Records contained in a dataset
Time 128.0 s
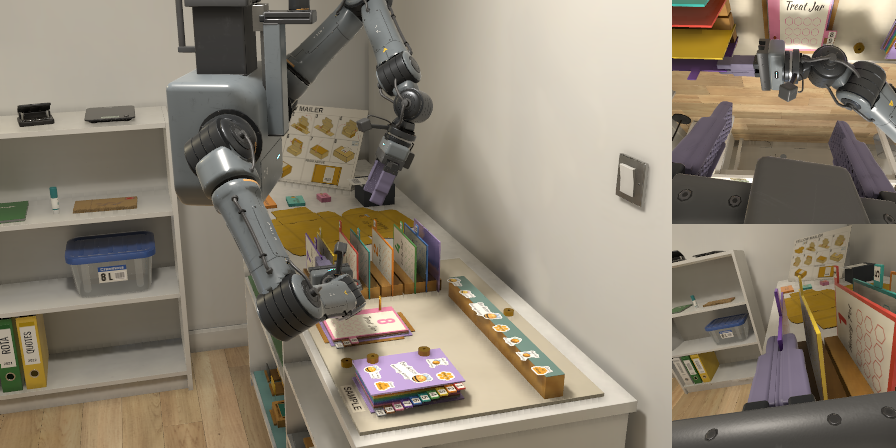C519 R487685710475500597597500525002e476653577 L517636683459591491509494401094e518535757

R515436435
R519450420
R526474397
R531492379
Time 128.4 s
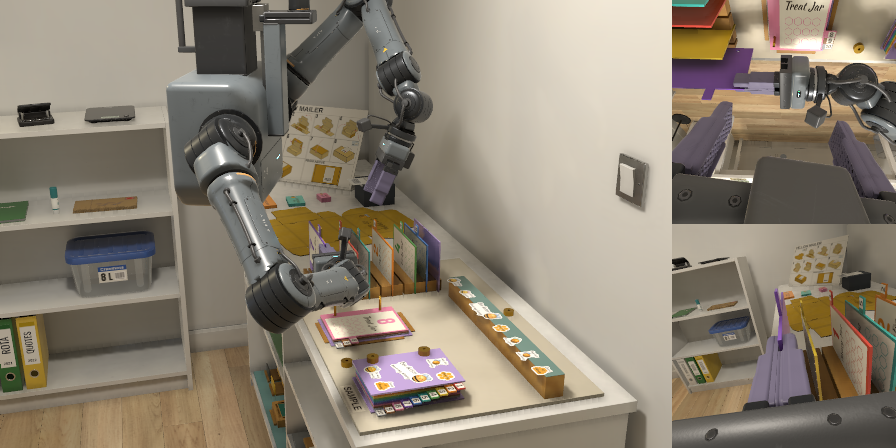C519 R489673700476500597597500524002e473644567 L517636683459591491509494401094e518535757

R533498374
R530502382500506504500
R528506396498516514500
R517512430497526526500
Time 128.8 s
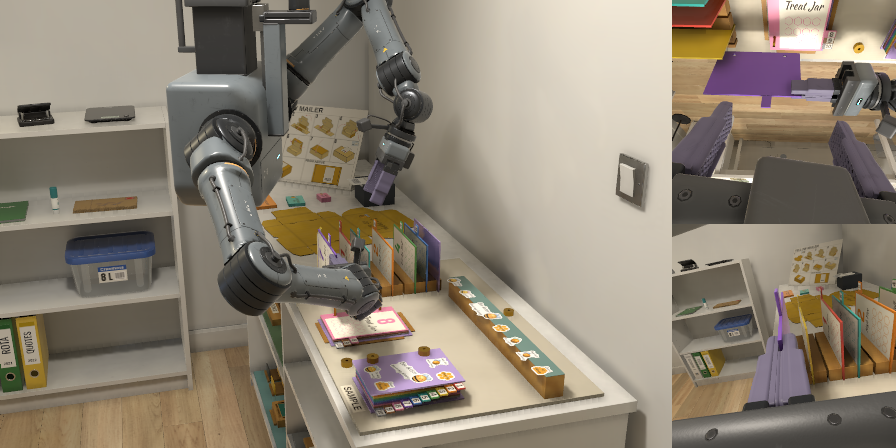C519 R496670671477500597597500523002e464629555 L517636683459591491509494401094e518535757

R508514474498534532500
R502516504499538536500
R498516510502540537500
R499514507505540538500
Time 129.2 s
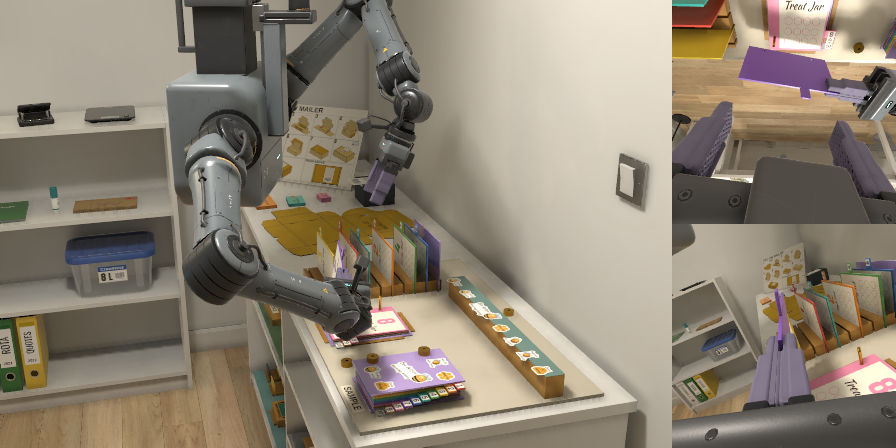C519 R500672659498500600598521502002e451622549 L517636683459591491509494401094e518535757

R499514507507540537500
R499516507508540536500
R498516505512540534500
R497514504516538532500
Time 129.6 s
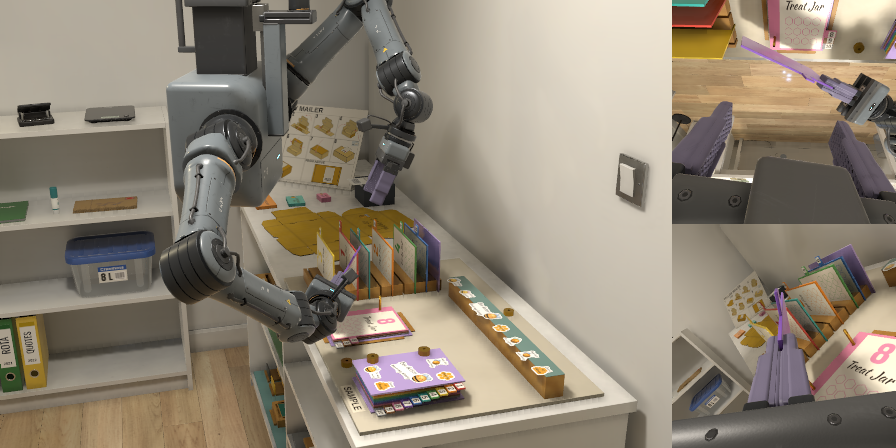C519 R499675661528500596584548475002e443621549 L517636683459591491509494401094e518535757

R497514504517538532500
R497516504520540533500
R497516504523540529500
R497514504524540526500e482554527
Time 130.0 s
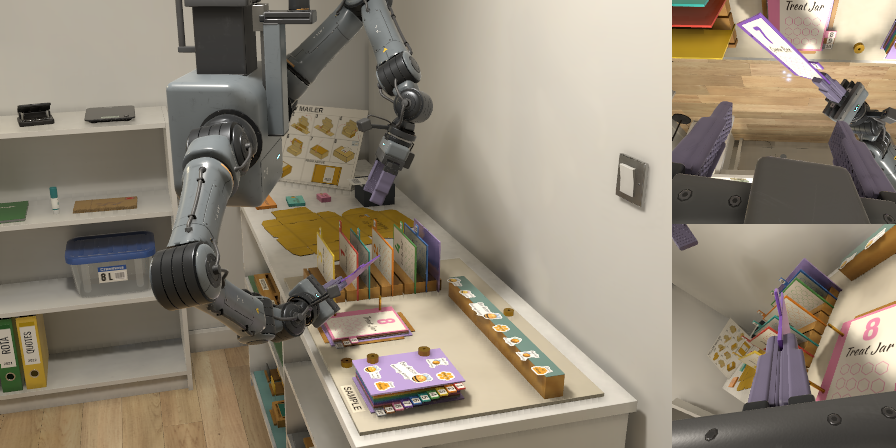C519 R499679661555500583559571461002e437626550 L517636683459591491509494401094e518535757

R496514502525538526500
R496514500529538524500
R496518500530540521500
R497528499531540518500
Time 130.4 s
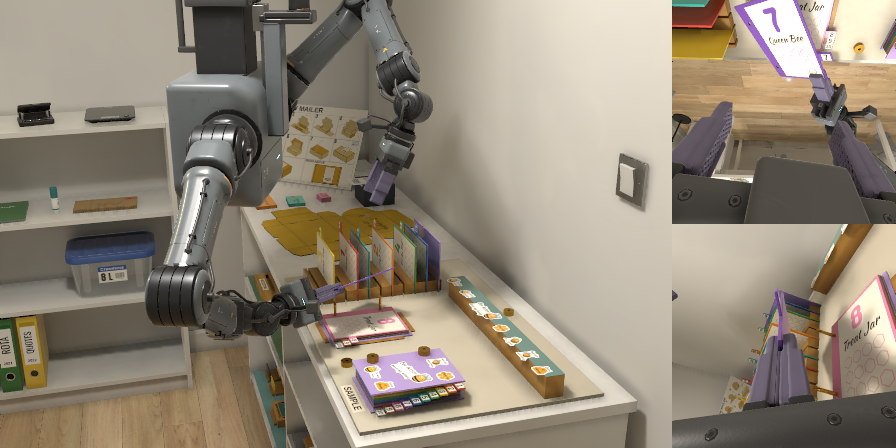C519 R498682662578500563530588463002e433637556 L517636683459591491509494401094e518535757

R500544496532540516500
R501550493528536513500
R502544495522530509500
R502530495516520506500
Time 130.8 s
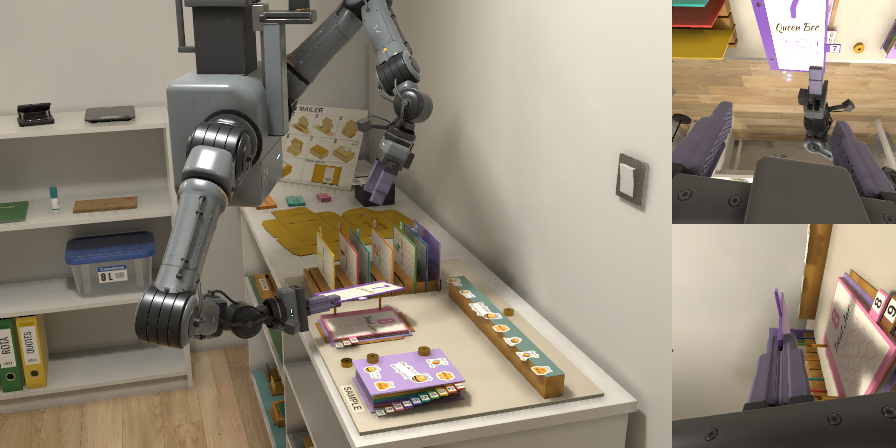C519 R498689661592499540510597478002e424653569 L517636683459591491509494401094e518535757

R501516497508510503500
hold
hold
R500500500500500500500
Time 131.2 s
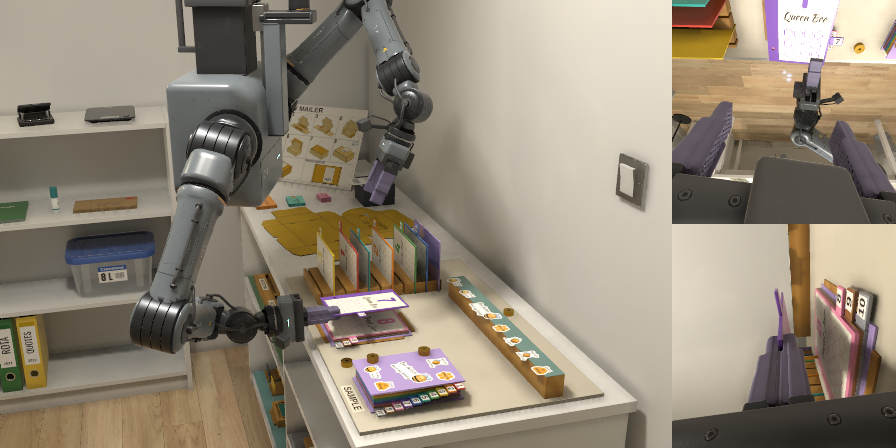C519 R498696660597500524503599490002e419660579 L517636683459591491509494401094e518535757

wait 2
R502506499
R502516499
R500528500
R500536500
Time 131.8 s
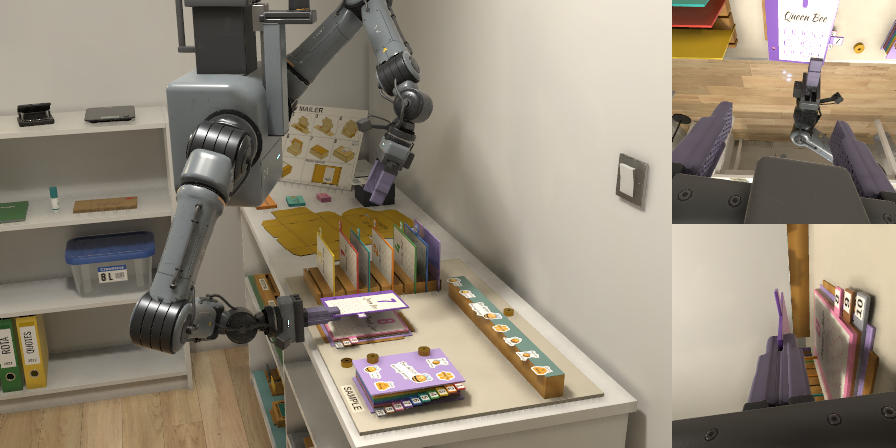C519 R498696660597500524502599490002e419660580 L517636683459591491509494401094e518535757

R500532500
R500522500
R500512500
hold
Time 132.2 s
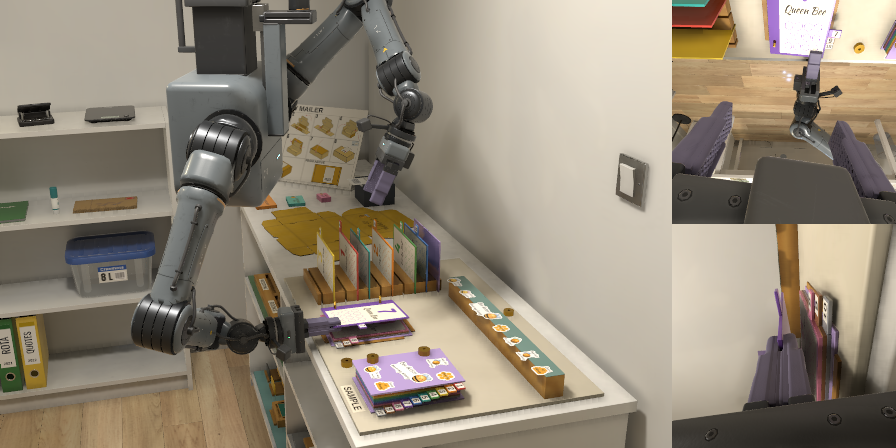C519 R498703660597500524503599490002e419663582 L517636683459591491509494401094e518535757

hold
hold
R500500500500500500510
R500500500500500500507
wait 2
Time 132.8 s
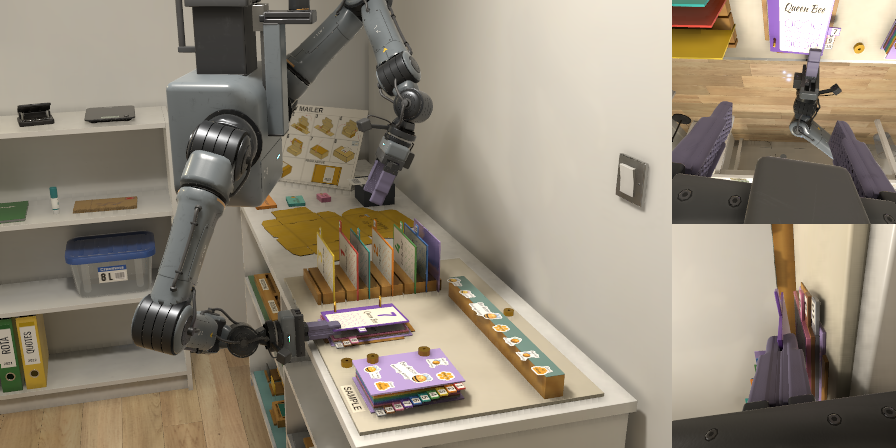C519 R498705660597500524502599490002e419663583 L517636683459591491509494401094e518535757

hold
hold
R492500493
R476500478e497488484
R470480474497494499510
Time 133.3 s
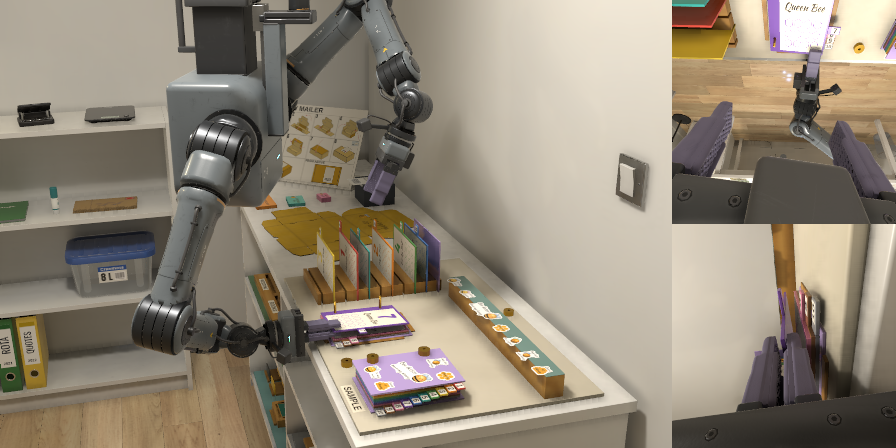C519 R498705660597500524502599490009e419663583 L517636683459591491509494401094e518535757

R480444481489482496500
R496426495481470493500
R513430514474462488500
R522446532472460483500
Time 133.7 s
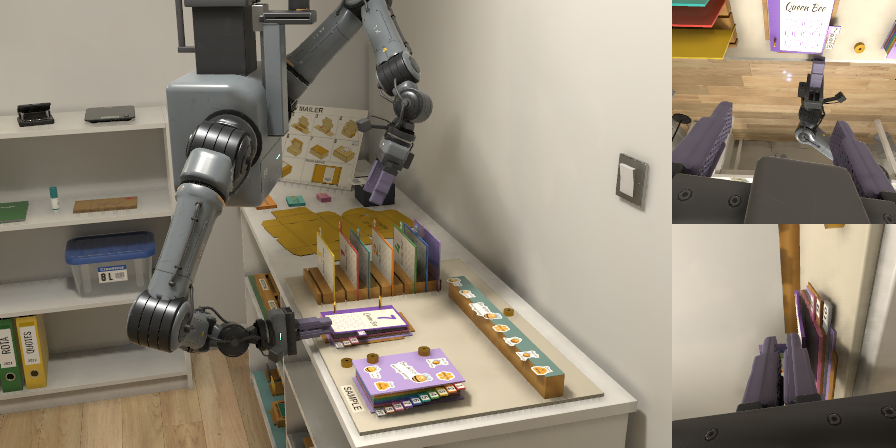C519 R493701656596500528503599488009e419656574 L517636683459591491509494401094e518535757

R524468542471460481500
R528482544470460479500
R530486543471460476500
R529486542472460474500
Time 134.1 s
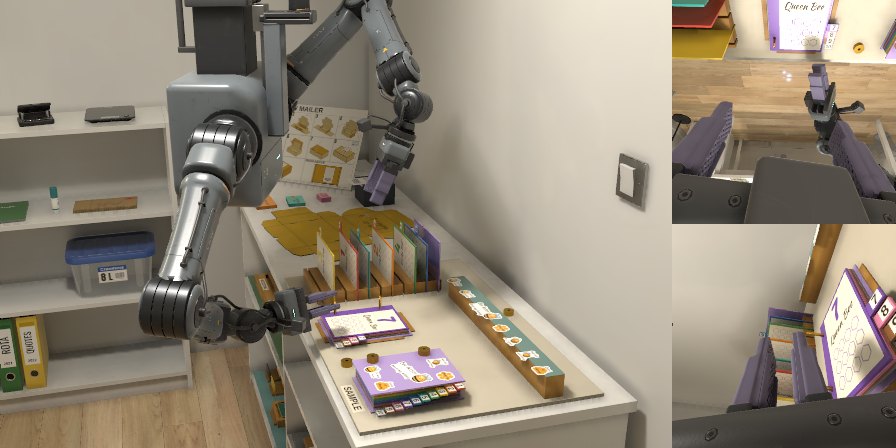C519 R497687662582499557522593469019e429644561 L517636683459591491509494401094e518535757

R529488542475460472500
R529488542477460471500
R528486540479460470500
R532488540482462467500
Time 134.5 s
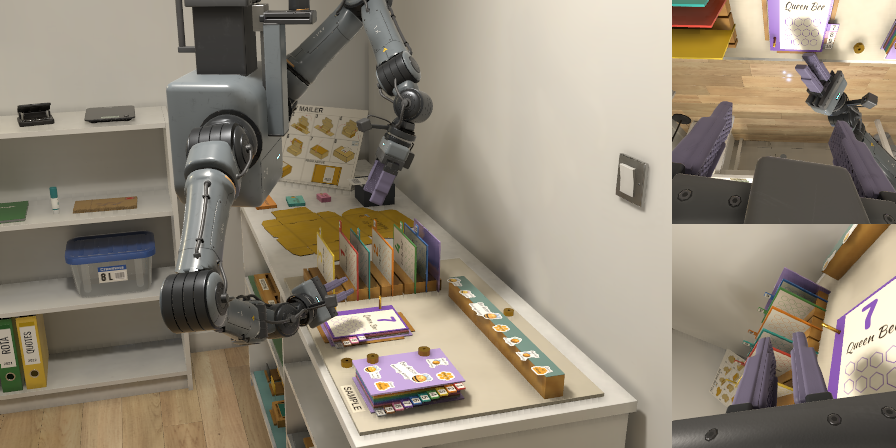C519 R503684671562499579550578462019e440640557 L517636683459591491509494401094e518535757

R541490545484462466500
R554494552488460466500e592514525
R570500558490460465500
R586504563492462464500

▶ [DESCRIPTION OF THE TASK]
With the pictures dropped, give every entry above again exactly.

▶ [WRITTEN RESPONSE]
Time 128.0 s
C519 R487685710475500597597500525002e476653577 L517636683459591491509494401094e518535757

R515436435
R519450420
R526474397
R531492379
Time 128.4 s
C519 R489673700476500597597500524002e473644567 L517636683459591491509494401094e518535757

R533498374
R530502382500506504500
R528506396498516514500
R517512430497526526500
Time 128.8 s
C519 R496670671477500597597500523002e464629555 L517636683459591491509494401094e518535757

R508514474498534532500
R502516504499538536500
R498516510502540537500
R499514507505540538500
Time 129.2 s
C519 R500672659498500600598521502002e451622549 L517636683459591491509494401094e518535757

R499514507507540537500
R499516507508540536500
R498516505512540534500
R497514504516538532500
Time 129.6 s
C519 R499675661528500596584548475002e443621549 L517636683459591491509494401094e518535757

R497514504517538532500
R497516504520540533500
R497516504523540529500
R497514504524540526500e482554527
Time 130.0 s
C519 R499679661555500583559571461002e437626550 L517636683459591491509494401094e518535757

R496514502525538526500
R496514500529538524500
R496518500530540521500
R497528499531540518500
Time 130.4 s
C519 R498682662578500563530588463002e433637556 L517636683459591491509494401094e518535757

R500544496532540516500
R501550493528536513500
R502544495522530509500
R502530495516520506500
Time 130.8 s
C519 R498689661592499540510597478002e424653569 L517636683459591491509494401094e518535757

R501516497508510503500
hold
hold
R500500500500500500500
Time 131.2 s
C519 R498696660597500524503599490002e419660579 L517636683459591491509494401094e518535757

wait 2
R502506499
R502516499
R500528500
R500536500
Time 131.8 s
C519 R498696660597500524502599490002e419660580 L517636683459591491509494401094e518535757

R500532500
R500522500
R500512500
hold
Time 132.2 s
C519 R498703660597500524503599490002e419663582 L517636683459591491509494401094e518535757

hold
hold
R500500500500500500510
R500500500500500500507
wait 2
Time 132.8 s
C519 R498705660597500524502599490002e419663583 L517636683459591491509494401094e518535757

hold
hold
R492500493
R476500478e497488484
R470480474497494499510
Time 133.3 s
C519 R498705660597500524502599490009e419663583 L517636683459591491509494401094e518535757

R480444481489482496500
R496426495481470493500
R513430514474462488500
R522446532472460483500
Time 133.7 s
C519 R493701656596500528503599488009e419656574 L517636683459591491509494401094e518535757

R524468542471460481500
R528482544470460479500
R530486543471460476500
R529486542472460474500
Time 134.1 s
C519 R497687662582499557522593469019e429644561 L517636683459591491509494401094e518535757

R529488542475460472500
R529488542477460471500
R528486540479460470500
R532488540482462467500
Time 134.5 s
C519 R503684671562499579550578462019e440640557 L517636683459591491509494401094e518535757

R541490545484462466500
R554494552488460466500e592514525
R570500558490460465500
R586504563492462464500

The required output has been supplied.